Inilah Jumat Agung. Kemudian Sabtu kelabu dan Minggu Paskah, sebagai
Kebangkitan Yesus, merupakan rangkaian hari besar umat Kristiani untuk
beribadah kepada Tuhan. Sementara itu, minggu depannya tanggal 13
April adalah awal mula Ramadhan tiba. Di mana umat Islam hendak secara
khusyuk menjalankan ibadah puasa Ramadhan dengan berbagai rangkaian ibadah,
hingga Idul Fitri tiba. Dua hari raya yang sangat dimuliakan oleh dua umat
beragama menjadi testing in the water apakah dua komunitas umat Tuhan
terpengaruh ataukah tidak dengan peristiwa peledakan bom. Jika diperhatikan, selalu demikian
kejadiannya. Saat jelang perayaan Paskah, Natal, Idul Fitri, atau Tahun Baru
akan menjadi hari-hari di mana kaum penganut teologi maut menjalankan aksi
terornya untuk memengaruhi psikologi penganut dua agama terbesar di
Indonesia. Kita berharap umat Islam dan Kristen
sebagai mayoritas tidak mudah terpengaruh dan terprovokasi atas kejadian di
Makassar. Kita harus memiliki kepekaan dini yang kuat sehingga
kejadian-kejadian serupa tidak muncul kembali. Oleh karena itu, aktivitas keagamaan yang
ada mesti memperhatikan kondisi eksternal dan melibatkan pihak keamanan serta
umat agama lain untuk turut serta membantu melakukan koordinasi dan penjagaan
keamanan. Jangan sampai di antara umat beragama saling membenci, mencurigai,
bahkan menghasut atas aktivitas keagamaan yang hendak dilakukan. Kita tidak
bisa lagi menyatakan bahwa melibatkan umat beragama lain dalam aktivitas
sosial keagamaan, bukan ritual, sebagai bagian dari pengaburan keyakinan dan
keimanan. Para penganut teologi maut sejatinya dapat
dikatakan sebagai sekelompok orang yang putus asa dalam realitas obyektif
kehidupan dunia.
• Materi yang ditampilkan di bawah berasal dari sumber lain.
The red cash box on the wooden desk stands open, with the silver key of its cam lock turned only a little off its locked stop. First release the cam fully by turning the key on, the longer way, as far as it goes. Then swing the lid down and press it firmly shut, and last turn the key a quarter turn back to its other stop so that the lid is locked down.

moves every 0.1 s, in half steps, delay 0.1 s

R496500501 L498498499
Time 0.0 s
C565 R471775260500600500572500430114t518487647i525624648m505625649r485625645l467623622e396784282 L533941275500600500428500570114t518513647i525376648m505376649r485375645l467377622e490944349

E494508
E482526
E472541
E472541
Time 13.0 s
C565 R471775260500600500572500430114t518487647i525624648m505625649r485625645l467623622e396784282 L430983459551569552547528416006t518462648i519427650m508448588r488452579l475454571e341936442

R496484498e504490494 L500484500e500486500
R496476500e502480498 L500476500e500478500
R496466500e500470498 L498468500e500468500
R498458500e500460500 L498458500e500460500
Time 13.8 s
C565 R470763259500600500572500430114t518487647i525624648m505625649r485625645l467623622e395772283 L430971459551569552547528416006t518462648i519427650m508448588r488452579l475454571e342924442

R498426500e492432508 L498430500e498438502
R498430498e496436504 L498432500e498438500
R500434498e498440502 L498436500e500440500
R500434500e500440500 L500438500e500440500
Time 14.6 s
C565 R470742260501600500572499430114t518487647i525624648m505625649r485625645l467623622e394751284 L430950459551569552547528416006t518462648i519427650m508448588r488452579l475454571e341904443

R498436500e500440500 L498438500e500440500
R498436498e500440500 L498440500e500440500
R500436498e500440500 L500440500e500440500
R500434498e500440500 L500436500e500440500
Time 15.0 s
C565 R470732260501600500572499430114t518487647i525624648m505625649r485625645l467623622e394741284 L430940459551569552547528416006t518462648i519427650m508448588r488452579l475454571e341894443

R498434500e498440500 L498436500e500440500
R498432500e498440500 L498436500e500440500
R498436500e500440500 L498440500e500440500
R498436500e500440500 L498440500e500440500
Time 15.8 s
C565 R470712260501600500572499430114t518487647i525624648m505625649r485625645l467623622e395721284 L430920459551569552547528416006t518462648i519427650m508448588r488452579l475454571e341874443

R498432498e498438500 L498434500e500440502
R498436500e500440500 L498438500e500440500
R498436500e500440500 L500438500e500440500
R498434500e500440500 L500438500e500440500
Tidak mampu melakukan perubahan diri sendiri, kelompok, dan
masyarakat, apalagi negara sehingga menimpakan semua kesalahan kepada pihak
lain dengan menjadikan agama sebagai ”basis legitimasi” pencapaian kemuliaan
semu. Memperhatikan sering berulangnya kejadian
bom bunuh diri atau peledakan tempat ibadah menjelang perayaan hari besar
keagamaan, maka ada hal lain yang perlu dipikirkan oleh pemerintah dan aparat
keamanan, termasuk intelijen, agar benar-benar bekerja keras melakukan
penyelidikan dan pengamatan atas gerak-gerik mereka yg diduga penganut teologi
maut. Badan Nasional Penanggulangan Terorisme
(BNPT) dan kepolisian perlu terlibat menjelang hari besar umat
Katolik-Kristen dan Islam dalam dua bulan ke depan. Kita tidak boleh kalah
dengan kelompok penganut teologi maut yang laten bergerak di sepanjang tahun.